To overcome this, Tony Speakman at Cisco started working on a specification for a reliable multicast network protocol, initially called Pretty Good Multicast, which was quickly renamed to Pragmatic General Multicast or PGM. Tibco were early users of the system for minimising network usage in their TIB and Rendezvous products, and in 2000 released an open implementation. Talarian, another messaging middleware provider, contributed to the protocol and tooling, and after several years of improvements and refinements to the protocol from people like Todd Montgomery, and Jim Gemmell at Microsoft, the protocol was standardised as RFC3208. In 2006 Steven McCoy released the first version of OpenPGM, which bought open source support to many more platforms than before. Now supported by many messaging systems and a large range of network hardware, PGM provides powerful and flexible way of delivering messages from multiple producers to multiple consumers in a reliable way.
“PGM is best suited to those applications in which members may join and leave at any time, and that are either insensitive to unrecoverable data packet loss or are prepared to resort to application recovery in the event. Through its optional extensions, PGM provides specific mechanisms to support applications as disparate as stock and news updates, data conferencing, low-delay real-time video transfer, and bulk data transfer.”- PGM specification1
Under PGM, producers multicast ODATA messages out over a certain interface on their machine. Consumers receive these messages via the network as normal. Each message contains a sequence number - a sequentially increasing counter which allows receivers to spot gaps in the received messages. If a consumer determines it has lost a message, it will send a Negative Acknowledment back to the producer - effectively requesting the missed data. The producer, or a local designated repairer, will multicast the data required as an RDATA packet. To avoid loss of NAKs, producers will multicast NAK Confirmations (NCFs) when they receive NAKs, and if they don’t see a confirmation in time, consumers can resend their request.
The NAK cleverly flipped the acknowledgement on its head, assuming that the most messages were delivered reliably. When repair was required, the system also did not require that the original producer had to do it - other nodes around the network could supply the data if they had it, allowing smart architects to build systems where lost packets only had to be retransmitted from a point close to where they were lost. On top of this, PGM implemented a feature known as NAK suppression. When a PGM aware piece of networking hardware saw a NAK request for a packet, it would pass it upstream towards the source, and it would suppress any further requests for the same bit of data, ensuring the producer was not swamped in the case of a widely-missed piece of data.
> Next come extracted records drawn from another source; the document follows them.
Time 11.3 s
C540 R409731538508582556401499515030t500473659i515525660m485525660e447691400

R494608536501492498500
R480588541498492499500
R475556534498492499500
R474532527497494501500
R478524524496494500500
“Another powerful feature of receiver initiated recovery schemes is that since it is the receiver’s responsibility for error recovery, each receiver can determine the level of reliability required, independent of other receivers, by simply not requesting retransmission of missed data.” – Joseph J Brandt2
Because multicast is sender flow controlled, PGM allows for rate regulation. Producers can be limited to a certain bytes per second pace at which they can send packets, and will automatically portion data out so as not to exceed that rate. Theoretically then, if consumers can handle the published rate, they should be able to keep up, giving an “in-between” type solution to the flow control problem.